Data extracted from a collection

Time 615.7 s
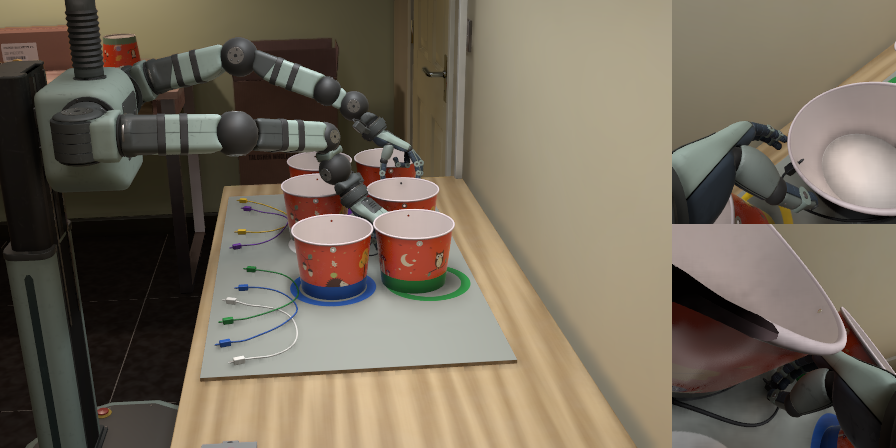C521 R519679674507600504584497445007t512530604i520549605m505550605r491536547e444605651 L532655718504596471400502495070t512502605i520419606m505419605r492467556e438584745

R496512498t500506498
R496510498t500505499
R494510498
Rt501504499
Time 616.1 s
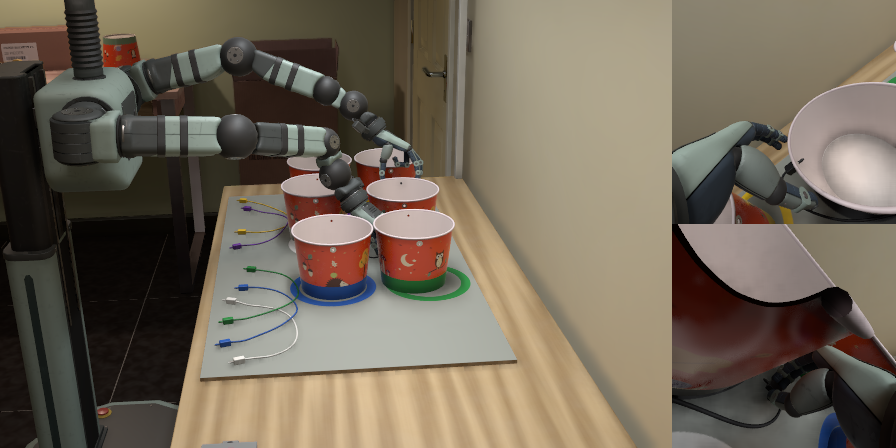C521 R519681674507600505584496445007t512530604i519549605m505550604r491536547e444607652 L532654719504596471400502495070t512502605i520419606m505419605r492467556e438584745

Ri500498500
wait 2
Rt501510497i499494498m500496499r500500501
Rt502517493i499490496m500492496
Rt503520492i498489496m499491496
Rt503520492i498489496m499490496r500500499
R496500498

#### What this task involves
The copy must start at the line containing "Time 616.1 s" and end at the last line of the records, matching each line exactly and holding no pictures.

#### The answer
Time 616.1 s
C521 R519681674507600505584496445007t512530604i519549605m505550604r491536547e444607652 L532654719504596471400502495070t512502605i520419606m505419605r492467556e438584745

Ri500498500
wait 2
Rt501510497i499494498m500496499r500500501
Rt502517493i499490496m500492496
Rt503520492i498489496m499491496
Rt503520492i498489496m499490496r500500499
R496500498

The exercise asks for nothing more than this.